Cruzamo-nos várias vezes, umas pacatas e debaixo de telha quando
falava do seu trabalho, outras pouco pacatas e cá fora quando fazia o seu
trabalho.
Destas recordo a que foi, creio, a última em que nos
encontramos nas ruas.
Decorria o plenário da Assembleia da República em que Passos
Coelho e o seu governo foram derrubados.
Cá fora a polícia havia interditado o acesso à escadaria e largo
frontais com barreiras anti-motim, ficando numa ponta os apoiantes e na outra
os contestatários, criando-se entre ambas uma espécie de terra-de-ninguém
atravessada apenas por quem os agentes da PSP entendiam que o poderiam fazer.

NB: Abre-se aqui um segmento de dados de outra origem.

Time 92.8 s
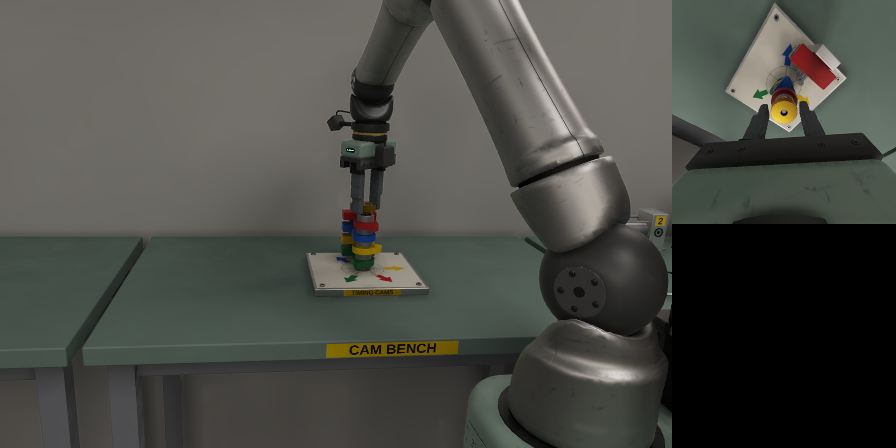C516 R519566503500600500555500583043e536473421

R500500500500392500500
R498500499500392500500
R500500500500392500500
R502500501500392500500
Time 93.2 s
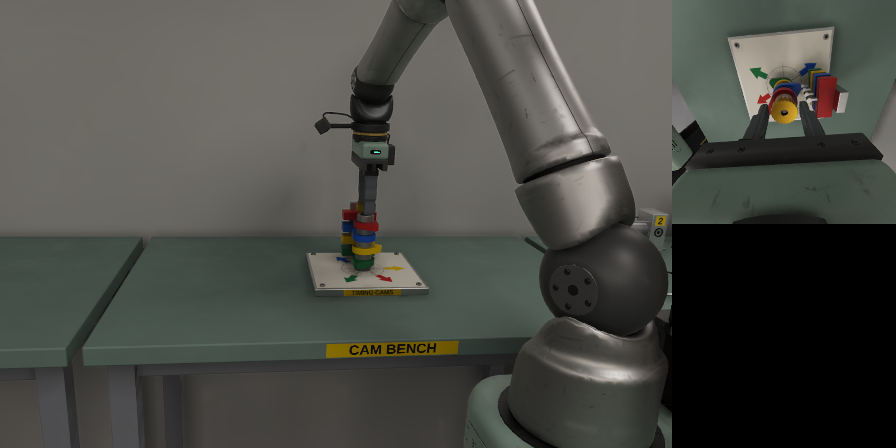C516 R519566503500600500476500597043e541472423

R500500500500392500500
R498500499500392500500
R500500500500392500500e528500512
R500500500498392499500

Depois de algumas fotografias iniciais do lado dos contestatários
como eu, atravessei a barreira sem entraves e fui ao outro lado para
fotografar. O ambiente era tenso e senti-me desconfortável ali, por entre saltos
altos e polos laCoste. Regressei à origem.
Ao cruzar a barreira, mais alta que um homem e com uma porta
onde só cabia um, cedi-lhe a passagem. Saudou-me e perguntou-me como estavam as
coisas do outro lado. “Tensas mas ainda calmas” respondi-lhe. “Vou até lá”
disse, e seguiu.
Poucos minutos depois vejo-o de regresso ao meu lado da
barricada. “Então, já de volta?” perguntei. “Reconheceram-me e insultaram-me. Vi-me
embora e nem os honrei com uma fotografia.” Foi a resposta.

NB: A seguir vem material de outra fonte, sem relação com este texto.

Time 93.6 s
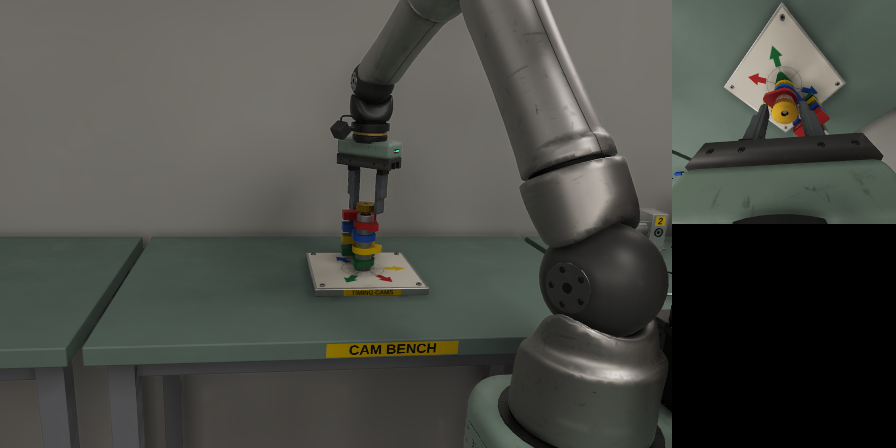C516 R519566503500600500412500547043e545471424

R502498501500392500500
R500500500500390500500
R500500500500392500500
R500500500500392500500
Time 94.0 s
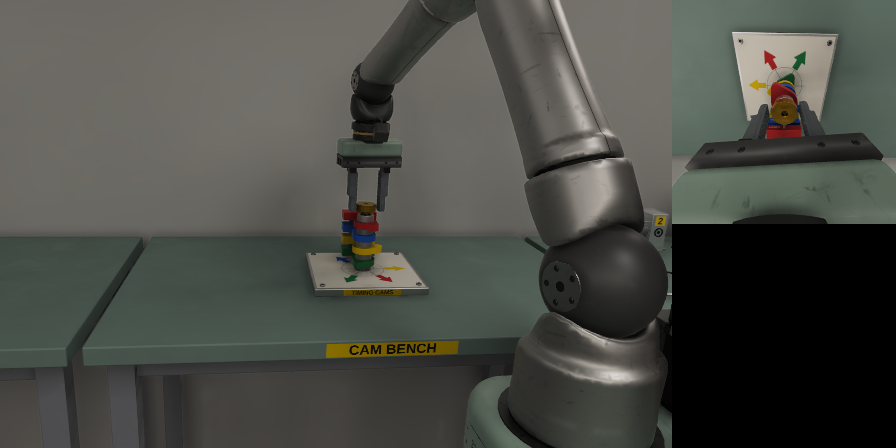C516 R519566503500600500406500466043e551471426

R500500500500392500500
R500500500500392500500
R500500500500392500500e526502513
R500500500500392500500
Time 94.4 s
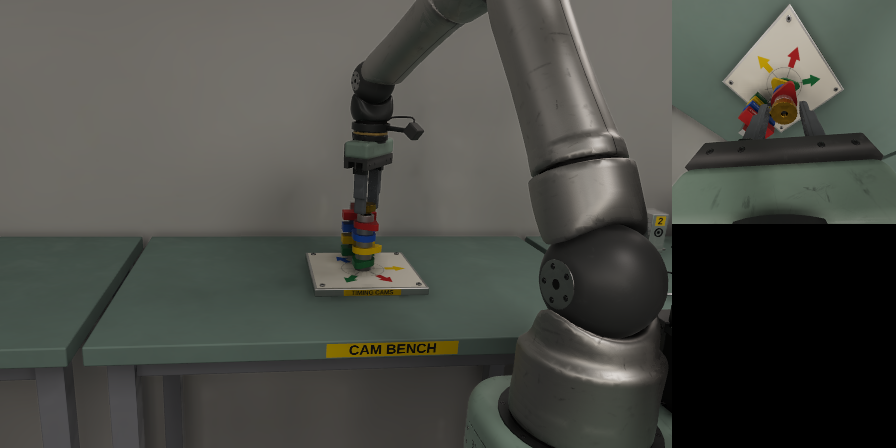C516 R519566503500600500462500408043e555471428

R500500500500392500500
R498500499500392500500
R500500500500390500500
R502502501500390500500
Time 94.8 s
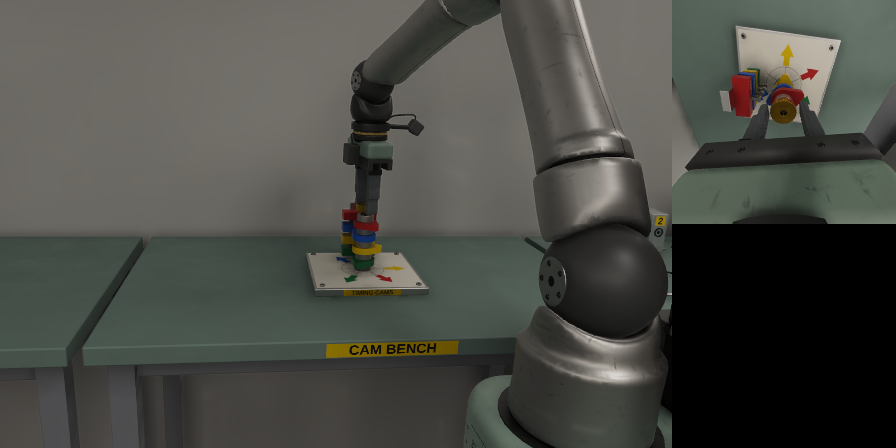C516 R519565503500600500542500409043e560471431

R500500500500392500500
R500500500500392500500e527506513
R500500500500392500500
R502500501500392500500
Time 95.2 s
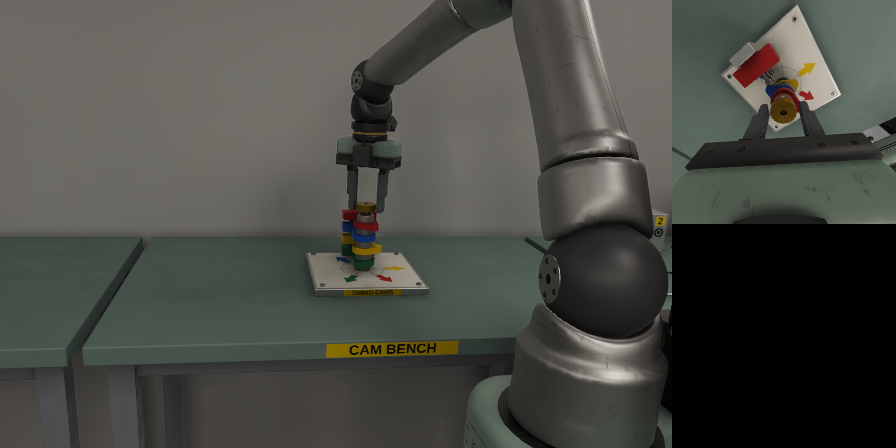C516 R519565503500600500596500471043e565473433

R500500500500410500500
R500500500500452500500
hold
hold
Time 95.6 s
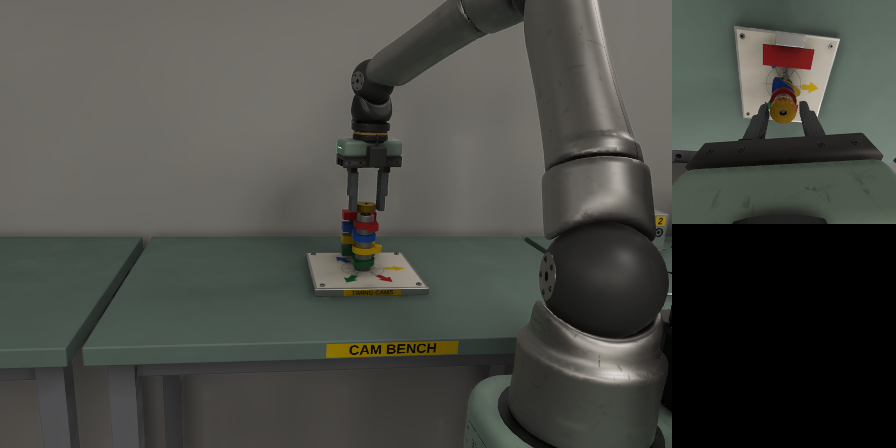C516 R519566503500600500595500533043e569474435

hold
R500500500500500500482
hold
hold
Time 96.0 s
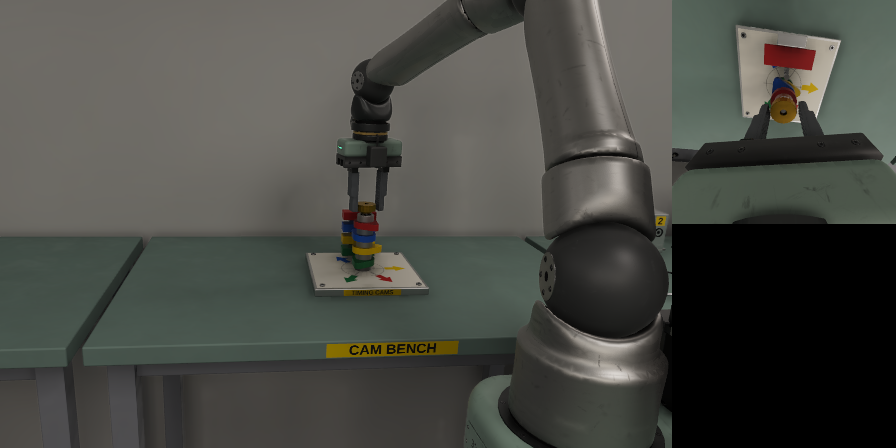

E separámo-nos no meio da maralha, nem dando para usar a
câmara de tão densa que estava.
Pouco tempo depois ouviu-se aquele grito espontâneo que se
espalhou como fogo em palha seca: “Já caiu, já caiu, vão p’ra puta que os pariu!”
Ainda me arrepio quando o recordo.
Dele, do Gageiro, perdi-lhe o rasto naquele dia. Não sei se
terá gritado se terá fotografado. Talvez ambos.